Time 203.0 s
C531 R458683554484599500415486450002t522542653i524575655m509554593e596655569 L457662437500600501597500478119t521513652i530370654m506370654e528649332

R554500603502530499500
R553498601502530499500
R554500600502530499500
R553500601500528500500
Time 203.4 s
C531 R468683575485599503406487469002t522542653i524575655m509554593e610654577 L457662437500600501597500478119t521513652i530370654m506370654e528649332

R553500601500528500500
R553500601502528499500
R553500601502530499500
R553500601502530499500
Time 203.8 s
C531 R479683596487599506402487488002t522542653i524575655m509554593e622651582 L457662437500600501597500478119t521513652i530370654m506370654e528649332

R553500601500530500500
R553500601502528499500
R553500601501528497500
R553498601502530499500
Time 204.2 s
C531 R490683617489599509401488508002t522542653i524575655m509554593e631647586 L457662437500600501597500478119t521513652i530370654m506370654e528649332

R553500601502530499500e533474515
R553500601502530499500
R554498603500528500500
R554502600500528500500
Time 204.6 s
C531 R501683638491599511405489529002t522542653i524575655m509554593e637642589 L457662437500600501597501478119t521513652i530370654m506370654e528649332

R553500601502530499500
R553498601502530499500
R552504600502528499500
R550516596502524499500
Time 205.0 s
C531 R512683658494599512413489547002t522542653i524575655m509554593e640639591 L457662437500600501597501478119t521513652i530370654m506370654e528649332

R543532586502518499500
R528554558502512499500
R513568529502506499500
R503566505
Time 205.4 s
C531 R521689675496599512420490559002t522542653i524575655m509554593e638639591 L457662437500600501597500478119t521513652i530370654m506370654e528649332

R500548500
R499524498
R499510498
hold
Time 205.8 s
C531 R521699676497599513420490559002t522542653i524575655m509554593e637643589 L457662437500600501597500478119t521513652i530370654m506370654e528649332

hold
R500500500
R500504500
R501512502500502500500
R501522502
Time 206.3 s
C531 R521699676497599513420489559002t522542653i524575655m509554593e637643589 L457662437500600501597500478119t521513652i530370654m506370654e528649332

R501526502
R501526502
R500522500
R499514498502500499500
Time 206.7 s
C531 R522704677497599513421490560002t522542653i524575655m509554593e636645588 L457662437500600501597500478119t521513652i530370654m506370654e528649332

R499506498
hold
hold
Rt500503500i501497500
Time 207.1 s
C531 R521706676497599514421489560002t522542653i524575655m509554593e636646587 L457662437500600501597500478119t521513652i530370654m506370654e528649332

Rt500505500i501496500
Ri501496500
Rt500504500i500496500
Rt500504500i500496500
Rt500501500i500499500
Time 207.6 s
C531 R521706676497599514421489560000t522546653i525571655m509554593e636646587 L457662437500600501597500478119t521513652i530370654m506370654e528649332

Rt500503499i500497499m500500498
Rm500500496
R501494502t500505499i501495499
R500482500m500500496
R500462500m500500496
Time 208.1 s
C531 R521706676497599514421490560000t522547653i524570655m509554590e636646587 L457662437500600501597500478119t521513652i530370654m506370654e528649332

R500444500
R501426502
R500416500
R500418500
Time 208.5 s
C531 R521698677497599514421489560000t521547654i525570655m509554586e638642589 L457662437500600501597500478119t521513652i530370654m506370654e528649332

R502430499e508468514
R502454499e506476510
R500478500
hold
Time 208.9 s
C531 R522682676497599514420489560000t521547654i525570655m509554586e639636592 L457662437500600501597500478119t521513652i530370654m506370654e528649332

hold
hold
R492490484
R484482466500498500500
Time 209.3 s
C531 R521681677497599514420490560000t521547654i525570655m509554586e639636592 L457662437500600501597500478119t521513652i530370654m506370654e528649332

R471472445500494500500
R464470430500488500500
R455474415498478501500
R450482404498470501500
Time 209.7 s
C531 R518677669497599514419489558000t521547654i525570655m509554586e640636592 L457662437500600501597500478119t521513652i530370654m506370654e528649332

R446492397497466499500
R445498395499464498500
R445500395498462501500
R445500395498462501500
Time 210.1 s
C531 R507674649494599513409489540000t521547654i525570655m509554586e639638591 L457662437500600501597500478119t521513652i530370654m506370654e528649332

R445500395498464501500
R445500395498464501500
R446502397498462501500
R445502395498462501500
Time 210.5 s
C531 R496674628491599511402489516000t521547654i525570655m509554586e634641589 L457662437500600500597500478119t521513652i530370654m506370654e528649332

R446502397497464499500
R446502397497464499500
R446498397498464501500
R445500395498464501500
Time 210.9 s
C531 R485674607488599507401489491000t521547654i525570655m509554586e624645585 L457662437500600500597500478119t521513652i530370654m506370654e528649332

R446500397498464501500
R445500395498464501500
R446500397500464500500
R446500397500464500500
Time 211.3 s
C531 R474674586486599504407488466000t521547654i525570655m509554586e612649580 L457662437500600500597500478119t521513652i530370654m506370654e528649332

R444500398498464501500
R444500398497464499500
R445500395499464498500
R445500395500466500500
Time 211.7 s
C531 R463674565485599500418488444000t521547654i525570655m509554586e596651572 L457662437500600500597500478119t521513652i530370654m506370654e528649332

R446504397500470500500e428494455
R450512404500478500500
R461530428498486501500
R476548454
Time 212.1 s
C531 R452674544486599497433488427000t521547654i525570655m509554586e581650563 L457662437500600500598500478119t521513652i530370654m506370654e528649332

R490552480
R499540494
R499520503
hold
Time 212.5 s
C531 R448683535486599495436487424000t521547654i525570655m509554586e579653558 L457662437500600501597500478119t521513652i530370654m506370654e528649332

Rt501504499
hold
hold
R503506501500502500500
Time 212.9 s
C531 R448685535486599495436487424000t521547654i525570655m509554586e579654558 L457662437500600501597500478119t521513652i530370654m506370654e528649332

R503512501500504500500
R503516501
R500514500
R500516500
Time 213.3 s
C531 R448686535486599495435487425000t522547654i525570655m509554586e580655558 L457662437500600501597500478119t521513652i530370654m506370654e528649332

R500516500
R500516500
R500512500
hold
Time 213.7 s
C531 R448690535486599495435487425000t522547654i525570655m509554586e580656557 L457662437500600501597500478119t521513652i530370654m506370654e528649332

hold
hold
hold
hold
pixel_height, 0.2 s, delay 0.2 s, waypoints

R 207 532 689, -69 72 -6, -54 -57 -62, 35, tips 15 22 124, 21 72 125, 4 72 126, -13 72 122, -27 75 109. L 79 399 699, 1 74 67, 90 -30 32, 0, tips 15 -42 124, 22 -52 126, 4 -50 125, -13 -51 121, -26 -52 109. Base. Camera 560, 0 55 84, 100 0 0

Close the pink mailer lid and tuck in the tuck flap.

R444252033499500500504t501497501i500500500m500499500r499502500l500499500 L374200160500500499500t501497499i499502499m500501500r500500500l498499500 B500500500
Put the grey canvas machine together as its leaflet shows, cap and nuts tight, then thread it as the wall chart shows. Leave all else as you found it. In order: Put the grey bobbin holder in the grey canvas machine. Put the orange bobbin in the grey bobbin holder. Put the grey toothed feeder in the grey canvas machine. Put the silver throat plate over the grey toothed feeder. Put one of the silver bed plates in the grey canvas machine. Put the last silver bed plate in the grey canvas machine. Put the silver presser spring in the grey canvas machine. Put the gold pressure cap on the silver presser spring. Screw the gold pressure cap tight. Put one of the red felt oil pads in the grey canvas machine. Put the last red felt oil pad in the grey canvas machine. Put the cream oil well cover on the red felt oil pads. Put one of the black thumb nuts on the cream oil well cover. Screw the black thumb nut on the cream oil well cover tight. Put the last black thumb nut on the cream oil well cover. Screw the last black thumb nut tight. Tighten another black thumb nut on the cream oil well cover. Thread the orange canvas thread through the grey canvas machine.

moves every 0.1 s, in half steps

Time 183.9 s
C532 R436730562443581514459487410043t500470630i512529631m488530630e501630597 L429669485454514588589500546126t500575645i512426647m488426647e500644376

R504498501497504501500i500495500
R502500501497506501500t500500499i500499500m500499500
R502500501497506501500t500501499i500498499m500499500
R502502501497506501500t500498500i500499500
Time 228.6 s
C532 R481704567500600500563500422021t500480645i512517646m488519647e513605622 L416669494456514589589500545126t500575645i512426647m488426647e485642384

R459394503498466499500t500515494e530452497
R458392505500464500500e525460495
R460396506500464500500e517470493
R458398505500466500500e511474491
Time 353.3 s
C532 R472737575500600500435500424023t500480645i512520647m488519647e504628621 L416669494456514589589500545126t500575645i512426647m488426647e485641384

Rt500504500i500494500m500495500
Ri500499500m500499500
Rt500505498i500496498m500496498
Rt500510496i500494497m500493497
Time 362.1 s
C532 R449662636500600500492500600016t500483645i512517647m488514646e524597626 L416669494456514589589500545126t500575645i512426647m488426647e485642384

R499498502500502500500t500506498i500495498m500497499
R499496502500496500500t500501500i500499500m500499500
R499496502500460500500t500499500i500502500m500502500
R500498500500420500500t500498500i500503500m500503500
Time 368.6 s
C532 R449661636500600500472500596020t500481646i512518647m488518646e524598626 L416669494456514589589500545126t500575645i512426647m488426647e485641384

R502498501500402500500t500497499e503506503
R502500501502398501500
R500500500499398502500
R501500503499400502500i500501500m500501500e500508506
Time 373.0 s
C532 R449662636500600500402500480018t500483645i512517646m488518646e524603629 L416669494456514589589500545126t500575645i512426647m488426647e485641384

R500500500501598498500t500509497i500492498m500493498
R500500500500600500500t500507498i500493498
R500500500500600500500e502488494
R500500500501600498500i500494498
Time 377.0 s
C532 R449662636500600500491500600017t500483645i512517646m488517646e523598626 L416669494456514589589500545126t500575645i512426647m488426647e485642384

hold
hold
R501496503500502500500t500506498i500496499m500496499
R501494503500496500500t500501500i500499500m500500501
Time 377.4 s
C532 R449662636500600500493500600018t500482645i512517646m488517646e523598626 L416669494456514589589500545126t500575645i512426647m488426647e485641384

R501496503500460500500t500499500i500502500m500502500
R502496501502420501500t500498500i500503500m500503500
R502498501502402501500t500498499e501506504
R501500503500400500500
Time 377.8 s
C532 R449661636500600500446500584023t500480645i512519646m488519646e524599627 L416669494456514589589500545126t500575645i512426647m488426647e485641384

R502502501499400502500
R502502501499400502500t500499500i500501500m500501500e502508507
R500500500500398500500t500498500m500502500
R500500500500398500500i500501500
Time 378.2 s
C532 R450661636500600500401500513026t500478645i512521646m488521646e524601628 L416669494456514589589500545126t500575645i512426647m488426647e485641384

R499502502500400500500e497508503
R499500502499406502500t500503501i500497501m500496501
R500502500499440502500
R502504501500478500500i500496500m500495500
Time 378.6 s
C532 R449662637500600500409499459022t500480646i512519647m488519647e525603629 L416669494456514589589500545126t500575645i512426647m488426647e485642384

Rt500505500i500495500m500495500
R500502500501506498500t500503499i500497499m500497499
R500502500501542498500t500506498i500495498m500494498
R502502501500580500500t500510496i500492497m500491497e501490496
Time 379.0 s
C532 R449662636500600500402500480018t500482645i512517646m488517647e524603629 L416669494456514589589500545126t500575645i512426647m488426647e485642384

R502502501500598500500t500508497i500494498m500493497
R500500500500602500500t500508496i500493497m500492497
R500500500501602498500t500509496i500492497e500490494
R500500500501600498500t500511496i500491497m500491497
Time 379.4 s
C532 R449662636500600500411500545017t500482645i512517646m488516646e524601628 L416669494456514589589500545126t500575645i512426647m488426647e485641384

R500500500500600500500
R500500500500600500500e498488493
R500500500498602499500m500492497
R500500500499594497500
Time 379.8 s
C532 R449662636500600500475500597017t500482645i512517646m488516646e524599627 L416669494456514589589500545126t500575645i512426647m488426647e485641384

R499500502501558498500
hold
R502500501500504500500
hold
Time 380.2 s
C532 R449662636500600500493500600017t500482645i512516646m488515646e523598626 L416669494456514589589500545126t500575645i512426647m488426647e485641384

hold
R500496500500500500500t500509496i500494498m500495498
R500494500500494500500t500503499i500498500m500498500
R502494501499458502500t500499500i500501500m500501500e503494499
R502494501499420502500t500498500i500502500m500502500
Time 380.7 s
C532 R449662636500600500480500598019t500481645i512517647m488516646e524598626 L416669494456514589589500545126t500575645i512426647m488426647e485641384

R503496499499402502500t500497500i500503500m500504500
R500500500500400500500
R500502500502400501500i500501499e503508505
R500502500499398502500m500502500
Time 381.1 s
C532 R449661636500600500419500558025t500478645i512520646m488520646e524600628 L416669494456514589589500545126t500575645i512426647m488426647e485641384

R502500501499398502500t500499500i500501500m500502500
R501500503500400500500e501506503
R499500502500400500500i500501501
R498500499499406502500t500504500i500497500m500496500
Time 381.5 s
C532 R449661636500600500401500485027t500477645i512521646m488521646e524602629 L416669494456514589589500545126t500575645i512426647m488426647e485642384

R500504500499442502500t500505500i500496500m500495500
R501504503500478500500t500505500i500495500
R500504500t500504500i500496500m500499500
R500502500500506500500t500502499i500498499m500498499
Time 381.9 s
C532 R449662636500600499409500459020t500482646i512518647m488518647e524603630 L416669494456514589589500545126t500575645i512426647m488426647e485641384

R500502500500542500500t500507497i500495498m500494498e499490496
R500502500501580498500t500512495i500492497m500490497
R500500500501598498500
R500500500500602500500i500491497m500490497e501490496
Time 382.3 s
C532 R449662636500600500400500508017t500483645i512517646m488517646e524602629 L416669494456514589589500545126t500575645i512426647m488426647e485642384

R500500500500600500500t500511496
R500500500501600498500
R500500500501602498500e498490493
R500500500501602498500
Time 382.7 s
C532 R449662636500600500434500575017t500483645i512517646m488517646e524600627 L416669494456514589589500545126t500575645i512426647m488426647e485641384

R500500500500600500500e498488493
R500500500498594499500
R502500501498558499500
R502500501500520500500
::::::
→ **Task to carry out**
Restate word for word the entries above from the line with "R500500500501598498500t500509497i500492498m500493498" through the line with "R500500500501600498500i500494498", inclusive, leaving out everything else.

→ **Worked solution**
R500500500501598498500t500509497i500492498m500493498
R500500500500600500500t500507498i500493498
R500500500500600500500e502488494
R500500500501600498500i500494498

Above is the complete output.